June 19, 2008


Since getting my new computer a few weeks ago, I’ve been sorting through and organizing several years worth of pictures, including the nearly 6000 I’ve taken in Itipini. It’s been a fascinating experience to look back on pictures I took when I first arrived and realize that I now know the people in them. They are no longer the random faces they once were, illustrating what at the time was a brand-new experience, but characters (protagonist and antagonist) in my daily experience of Itipini.

In the process, the woman in these two pictures jumped out at me. In the first, I remember trying to take a picture of the child behind her when she raised her head just as I pressed the shutter and in that split second realized what was happening and managed to make a funny face. In the second, she is again making a funny face on the right, while the woman on the left looks on somewhat judgmentally. They were both taken at our pre-school graduation in December.

This woman’s name was Nolufefe (“mother of grace”), she was my age, and she died over the weekend. While she had HIV and her CD4 count was below 200, what likely killed her was a growth in her abdomen that was detected about two months ago as she began the process of getting on anti-retroviral drugs. In those two months, she lost an incredible amount of weight and became a shadow of who she is in these pictures. A few weeks back she was admitted to the hospital and was apparently in line for surgery but died before that could happen.

I mention this story because I was moved by how we heard the news. Unusually for Itipini, her father is a hard-working, sober, and exceedingly polite gentleman and her mother is the alcoholic, unpleasant drain on the family purse. I see her father frequently in town pushing his cart around but when his daughter got sick, he took her to all her appointments at the hospital.

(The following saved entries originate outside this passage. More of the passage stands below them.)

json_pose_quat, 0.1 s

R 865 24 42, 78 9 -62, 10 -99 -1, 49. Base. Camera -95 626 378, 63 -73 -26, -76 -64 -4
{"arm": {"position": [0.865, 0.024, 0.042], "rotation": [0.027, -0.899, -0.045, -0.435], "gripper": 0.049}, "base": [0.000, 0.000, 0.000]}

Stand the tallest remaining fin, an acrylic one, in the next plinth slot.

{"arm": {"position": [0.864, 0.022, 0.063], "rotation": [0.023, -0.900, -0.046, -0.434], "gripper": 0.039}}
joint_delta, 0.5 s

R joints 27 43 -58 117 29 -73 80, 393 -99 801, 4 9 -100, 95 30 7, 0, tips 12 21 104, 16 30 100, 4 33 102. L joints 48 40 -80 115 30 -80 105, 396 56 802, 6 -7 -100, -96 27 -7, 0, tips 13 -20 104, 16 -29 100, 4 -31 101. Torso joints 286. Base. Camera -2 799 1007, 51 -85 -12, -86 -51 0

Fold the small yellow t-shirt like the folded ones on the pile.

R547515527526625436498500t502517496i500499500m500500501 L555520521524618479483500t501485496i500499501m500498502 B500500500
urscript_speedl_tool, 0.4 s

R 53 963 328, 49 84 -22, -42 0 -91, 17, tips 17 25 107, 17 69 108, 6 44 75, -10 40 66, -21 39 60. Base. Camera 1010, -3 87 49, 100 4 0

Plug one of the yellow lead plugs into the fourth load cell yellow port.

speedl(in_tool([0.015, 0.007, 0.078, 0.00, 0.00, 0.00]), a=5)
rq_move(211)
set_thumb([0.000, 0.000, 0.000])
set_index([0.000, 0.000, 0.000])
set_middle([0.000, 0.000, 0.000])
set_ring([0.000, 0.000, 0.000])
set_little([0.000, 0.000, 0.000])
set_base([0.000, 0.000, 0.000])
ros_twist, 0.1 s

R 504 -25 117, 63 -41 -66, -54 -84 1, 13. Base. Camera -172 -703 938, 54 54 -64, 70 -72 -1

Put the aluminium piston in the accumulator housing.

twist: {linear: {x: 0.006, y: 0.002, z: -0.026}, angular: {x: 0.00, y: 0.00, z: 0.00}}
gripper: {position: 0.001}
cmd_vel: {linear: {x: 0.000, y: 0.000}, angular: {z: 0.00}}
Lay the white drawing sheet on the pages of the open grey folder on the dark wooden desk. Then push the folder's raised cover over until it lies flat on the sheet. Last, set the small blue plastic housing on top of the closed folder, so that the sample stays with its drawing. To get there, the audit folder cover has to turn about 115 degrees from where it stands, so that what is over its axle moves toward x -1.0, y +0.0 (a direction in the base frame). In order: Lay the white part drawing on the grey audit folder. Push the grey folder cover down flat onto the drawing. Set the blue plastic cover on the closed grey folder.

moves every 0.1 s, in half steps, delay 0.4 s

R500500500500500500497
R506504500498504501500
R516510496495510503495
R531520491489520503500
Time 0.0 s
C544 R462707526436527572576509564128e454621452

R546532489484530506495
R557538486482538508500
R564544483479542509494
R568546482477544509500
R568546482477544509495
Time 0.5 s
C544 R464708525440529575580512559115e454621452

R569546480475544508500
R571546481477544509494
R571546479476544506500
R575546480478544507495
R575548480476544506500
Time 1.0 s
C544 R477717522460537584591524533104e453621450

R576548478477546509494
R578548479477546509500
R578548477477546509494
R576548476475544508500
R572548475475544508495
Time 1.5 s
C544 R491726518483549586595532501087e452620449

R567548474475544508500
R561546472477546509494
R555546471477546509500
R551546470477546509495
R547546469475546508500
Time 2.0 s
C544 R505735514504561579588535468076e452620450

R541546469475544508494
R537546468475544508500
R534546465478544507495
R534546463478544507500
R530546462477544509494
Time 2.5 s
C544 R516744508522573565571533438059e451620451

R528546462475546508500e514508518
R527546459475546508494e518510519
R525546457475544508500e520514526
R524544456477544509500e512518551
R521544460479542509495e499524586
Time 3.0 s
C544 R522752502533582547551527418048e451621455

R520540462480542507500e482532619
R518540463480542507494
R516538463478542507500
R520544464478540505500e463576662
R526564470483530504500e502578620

The trouble is that once she got admitted, it was more difficult for him to visit her. A round trip to the hospital on the taxis is about $1.50, which is pretty steep if you’re not making much more than that during the workday. They might have cell phones but airtime is expensive and I doubt they spoke much beyond the usual rushed conversations everyone has around here. He had other family members to support (including Nolufefe’s five-year old son) and so went back to work in town. A few times a week, we gave him the taxi fare and he would go check on his daughter and reported back the news about where she was and her impending surgery. But those were only brief visits and I can only imagine how isolated Nolufefe felt in the ward. My car gives me the freedom to forget just how big Mthatha is and how difficult it can be for people to get much beyond the routes they tread daily.

On Tuesday, we gave Nolufefe’s father money for another trip and he came back to the clinic a few hours later. The usual expression on his face was gone and he looked thunderstruck. I asked him how his daughter was doing and all he could muster was one word, in English - “lost.” She had died on Sunday. I could only imagine what it was like for him to show up at the hospital expecting to see his daughter and instead find that she had died two days before and no one had been able to tell him.

Nolufefe’s son is one of my favourites in the pre-school. In this picture, he’s in the middle of the first row in blue pants.